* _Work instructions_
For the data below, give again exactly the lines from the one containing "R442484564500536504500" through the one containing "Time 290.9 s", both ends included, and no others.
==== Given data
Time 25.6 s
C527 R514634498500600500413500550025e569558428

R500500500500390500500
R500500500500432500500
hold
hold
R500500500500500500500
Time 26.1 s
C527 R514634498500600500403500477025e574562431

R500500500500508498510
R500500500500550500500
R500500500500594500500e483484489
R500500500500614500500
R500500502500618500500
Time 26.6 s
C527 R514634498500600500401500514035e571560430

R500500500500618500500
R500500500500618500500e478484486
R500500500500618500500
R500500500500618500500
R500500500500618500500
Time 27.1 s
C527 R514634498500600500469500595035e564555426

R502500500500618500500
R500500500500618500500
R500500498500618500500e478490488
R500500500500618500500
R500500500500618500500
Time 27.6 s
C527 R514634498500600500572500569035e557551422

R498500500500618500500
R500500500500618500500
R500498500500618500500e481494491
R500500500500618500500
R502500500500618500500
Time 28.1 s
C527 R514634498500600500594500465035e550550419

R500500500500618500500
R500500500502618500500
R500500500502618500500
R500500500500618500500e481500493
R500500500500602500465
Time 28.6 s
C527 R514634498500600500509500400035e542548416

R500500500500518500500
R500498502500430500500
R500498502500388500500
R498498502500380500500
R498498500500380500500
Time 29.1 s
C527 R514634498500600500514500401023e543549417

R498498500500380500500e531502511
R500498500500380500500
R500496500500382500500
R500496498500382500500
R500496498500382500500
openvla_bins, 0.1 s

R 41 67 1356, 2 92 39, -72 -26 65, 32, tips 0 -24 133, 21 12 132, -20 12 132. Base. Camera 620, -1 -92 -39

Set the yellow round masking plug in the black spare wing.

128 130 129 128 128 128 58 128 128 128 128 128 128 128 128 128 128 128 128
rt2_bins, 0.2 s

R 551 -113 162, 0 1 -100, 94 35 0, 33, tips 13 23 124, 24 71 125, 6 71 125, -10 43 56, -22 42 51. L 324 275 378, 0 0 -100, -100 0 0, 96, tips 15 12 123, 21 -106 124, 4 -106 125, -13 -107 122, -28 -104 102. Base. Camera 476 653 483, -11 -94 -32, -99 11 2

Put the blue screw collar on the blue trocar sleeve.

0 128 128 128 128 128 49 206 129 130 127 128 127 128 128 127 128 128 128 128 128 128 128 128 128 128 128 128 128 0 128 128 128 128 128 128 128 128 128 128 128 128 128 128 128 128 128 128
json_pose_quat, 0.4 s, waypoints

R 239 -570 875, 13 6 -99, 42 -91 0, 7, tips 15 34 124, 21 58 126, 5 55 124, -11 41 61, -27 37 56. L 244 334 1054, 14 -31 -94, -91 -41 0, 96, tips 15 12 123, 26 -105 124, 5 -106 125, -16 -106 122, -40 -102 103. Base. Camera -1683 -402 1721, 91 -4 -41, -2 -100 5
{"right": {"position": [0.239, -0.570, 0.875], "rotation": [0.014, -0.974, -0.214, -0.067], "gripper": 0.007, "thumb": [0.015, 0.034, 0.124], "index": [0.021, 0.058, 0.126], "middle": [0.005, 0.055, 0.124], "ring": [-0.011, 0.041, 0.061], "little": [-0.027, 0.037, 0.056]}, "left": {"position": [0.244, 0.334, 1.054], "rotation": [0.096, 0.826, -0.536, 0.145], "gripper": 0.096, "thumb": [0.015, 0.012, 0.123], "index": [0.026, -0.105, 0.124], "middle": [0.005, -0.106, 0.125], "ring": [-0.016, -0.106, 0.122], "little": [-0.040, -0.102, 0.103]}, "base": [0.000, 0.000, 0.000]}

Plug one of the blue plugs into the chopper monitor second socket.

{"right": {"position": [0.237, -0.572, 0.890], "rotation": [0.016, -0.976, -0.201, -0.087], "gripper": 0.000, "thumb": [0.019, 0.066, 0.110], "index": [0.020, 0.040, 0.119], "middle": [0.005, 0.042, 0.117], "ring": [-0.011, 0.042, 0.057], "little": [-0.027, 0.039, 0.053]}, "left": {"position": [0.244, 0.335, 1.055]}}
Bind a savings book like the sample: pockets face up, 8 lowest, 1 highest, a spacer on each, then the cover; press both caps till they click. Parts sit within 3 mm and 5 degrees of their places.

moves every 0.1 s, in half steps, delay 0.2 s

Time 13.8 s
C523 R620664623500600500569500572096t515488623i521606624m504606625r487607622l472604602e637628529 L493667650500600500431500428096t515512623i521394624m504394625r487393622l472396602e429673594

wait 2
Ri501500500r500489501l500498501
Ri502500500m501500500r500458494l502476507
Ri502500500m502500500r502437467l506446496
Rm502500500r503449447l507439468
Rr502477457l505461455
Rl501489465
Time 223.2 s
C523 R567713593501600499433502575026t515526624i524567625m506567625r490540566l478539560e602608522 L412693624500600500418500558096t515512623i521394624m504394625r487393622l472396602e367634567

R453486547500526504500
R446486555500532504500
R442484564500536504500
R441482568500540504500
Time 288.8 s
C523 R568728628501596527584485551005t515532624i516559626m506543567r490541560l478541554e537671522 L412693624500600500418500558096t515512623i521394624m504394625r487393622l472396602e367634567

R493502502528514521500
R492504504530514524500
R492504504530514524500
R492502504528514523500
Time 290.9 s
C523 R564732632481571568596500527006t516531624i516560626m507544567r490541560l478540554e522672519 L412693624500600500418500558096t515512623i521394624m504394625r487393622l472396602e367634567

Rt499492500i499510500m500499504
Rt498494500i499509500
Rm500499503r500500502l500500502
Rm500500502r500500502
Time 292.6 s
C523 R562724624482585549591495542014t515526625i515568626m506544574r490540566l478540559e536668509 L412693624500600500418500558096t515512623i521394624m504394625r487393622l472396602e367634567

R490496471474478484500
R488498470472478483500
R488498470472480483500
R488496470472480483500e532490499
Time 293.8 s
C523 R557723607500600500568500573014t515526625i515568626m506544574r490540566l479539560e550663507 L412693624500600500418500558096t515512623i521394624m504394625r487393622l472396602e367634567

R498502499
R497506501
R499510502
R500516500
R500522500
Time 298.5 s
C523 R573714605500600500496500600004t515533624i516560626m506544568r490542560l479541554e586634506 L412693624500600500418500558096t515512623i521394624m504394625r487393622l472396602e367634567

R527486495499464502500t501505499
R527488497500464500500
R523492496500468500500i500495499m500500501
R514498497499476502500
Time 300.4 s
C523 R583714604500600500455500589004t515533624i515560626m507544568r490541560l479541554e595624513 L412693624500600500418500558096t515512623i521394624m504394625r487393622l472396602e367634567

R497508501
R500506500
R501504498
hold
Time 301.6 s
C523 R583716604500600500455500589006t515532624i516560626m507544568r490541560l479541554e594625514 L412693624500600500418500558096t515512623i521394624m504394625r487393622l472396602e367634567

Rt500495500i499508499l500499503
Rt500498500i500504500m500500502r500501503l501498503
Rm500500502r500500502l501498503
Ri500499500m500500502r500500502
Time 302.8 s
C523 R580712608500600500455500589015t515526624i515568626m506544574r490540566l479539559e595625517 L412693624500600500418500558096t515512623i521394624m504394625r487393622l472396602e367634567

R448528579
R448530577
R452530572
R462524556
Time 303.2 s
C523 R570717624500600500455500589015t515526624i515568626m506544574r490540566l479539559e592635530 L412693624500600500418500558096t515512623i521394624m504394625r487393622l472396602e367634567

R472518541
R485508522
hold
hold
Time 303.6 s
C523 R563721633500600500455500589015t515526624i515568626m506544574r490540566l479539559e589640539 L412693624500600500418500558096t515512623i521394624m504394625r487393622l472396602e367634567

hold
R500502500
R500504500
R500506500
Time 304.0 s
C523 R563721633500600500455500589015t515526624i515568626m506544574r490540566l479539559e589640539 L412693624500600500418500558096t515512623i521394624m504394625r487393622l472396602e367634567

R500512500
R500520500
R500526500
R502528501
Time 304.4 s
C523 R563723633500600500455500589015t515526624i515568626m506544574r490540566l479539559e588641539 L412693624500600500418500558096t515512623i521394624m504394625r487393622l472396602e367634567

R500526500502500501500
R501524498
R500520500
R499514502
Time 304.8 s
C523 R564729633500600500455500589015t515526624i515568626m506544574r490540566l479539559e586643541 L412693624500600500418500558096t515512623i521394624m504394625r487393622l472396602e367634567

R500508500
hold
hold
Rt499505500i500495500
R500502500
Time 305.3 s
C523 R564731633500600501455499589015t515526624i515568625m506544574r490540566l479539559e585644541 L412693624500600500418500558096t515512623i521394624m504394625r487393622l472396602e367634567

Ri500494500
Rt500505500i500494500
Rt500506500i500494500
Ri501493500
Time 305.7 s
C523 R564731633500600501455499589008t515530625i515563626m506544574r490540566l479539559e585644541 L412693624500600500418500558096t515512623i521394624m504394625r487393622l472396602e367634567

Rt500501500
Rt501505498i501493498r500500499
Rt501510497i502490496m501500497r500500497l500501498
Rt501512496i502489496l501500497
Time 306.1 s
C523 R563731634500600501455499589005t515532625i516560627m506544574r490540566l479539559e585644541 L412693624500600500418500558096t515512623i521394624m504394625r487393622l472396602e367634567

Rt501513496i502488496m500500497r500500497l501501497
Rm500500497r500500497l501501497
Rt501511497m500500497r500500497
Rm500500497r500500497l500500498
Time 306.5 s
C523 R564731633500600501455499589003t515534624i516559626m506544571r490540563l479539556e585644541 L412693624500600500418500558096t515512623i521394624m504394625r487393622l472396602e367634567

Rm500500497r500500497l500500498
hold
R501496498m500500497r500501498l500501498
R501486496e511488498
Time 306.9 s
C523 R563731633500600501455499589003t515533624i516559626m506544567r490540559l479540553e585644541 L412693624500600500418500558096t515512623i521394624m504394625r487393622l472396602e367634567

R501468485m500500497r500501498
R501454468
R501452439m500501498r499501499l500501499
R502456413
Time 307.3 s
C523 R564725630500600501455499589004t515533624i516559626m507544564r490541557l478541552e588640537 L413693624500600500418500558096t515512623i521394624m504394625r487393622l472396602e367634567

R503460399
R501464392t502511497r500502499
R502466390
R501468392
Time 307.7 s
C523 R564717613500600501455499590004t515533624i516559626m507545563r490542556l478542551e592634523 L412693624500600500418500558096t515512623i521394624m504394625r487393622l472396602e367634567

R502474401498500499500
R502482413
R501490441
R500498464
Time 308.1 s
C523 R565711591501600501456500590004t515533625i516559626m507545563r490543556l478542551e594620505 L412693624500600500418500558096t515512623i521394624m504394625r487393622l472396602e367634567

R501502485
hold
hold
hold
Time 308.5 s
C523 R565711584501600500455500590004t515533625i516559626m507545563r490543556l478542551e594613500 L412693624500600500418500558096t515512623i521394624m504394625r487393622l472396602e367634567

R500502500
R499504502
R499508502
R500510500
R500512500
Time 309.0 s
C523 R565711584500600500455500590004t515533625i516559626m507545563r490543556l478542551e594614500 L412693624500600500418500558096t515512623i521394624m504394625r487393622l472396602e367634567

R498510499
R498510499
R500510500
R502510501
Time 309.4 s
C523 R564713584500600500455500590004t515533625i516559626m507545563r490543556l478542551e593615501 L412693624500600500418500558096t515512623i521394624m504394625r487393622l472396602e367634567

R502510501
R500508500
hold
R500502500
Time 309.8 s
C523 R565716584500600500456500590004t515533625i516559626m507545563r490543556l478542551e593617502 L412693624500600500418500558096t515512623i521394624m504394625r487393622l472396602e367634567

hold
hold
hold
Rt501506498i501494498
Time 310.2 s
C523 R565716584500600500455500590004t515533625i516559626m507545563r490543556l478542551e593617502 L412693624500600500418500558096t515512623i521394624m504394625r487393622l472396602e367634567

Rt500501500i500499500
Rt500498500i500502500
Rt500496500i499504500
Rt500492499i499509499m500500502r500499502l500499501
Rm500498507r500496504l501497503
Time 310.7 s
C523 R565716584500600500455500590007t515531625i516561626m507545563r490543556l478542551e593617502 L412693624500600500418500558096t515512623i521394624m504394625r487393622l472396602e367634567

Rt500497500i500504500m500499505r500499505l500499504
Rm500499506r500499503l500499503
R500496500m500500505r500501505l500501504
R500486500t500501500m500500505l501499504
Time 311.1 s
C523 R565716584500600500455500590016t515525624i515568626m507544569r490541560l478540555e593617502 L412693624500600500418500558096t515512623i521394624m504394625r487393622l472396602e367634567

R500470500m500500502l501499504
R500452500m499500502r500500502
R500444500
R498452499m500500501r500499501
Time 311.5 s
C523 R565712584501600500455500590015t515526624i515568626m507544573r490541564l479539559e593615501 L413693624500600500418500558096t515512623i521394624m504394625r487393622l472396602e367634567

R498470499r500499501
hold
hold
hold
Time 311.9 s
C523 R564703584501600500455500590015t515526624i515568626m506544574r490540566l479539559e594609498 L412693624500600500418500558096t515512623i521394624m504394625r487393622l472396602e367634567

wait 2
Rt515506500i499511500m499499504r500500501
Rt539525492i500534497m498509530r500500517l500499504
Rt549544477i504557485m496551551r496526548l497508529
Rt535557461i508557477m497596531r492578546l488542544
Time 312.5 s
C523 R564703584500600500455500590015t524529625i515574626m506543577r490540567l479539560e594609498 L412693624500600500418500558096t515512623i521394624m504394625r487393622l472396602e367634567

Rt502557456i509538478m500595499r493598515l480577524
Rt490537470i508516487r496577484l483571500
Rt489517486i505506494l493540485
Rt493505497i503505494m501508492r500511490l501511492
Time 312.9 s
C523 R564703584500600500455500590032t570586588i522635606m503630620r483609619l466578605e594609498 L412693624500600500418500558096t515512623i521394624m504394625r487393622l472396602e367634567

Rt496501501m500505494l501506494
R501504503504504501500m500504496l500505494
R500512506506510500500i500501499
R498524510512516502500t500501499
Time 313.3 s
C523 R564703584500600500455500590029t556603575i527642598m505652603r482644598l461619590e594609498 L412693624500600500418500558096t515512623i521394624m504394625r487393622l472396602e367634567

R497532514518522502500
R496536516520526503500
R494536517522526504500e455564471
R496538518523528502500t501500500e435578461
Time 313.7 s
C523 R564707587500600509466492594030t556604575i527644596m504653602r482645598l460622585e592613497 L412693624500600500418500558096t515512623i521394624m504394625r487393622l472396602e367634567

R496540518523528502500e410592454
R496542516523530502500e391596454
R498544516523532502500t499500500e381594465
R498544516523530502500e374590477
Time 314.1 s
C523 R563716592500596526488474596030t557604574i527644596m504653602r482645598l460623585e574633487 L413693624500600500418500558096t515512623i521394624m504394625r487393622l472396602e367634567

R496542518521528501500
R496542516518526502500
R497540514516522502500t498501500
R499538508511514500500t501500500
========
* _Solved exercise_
R442484564500536504500
R441482568500540504500
Time 288.8 s
C523 R568728628501596527584485551005t515532624i516559626m506543567r490541560l478541554e537671522 L412693624500600500418500558096t515512623i521394624m504394625r487393622l472396602e367634567

R493502502528514521500
R492504504530514524500
R492504504530514524500
R492502504528514523500
Time 290.9 s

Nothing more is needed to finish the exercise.